Прежде чем надолго уйти или уехать куда-то, нужно сначала зайти домой и немного посидеть на дорожку,- так говорила мне моя бабушка.
И вот сегодня я вернулся. Старый дом встретил меня забитыми окнами, запустевшим и неухоженным садом, поломанным забором и тишиной. После смерти бабушки в нем никто не жил. Так он и стоял заколоченный и пустой, завернутый в пыльную паутину вперемешку со старой листвой, и ждал моего возвращения. Только мой старый пес скорее всего сдох и я уже никогда не услышу его веселый лай.
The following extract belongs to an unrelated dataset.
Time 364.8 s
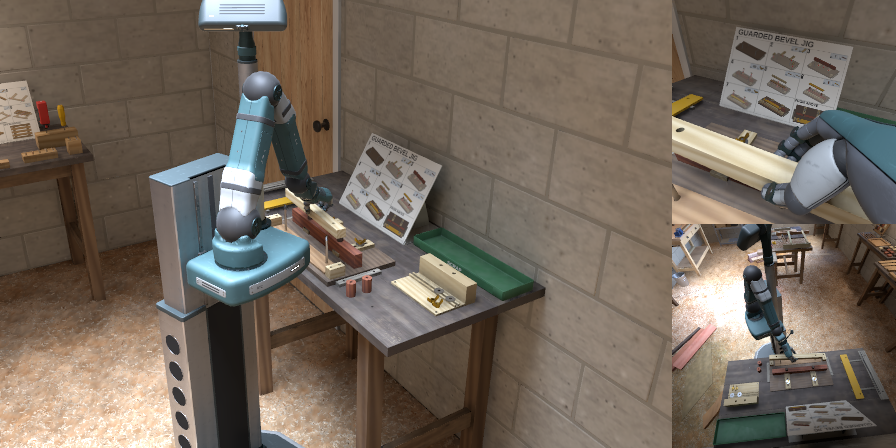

Я легко отодрал гнилые доски, которыми были заколочены окна, и открыл дверь. Внутри было тихо, только половицы поскрипывали под ногами и слабый ветер шумел листвой за окнами. Я прошел в свою комнату мимо старой, закрытой серыми простынями мебели, и сел за письменный стол. Все мои письма, фотографии были разбросаны на нем так, как будто все оставлено вчера.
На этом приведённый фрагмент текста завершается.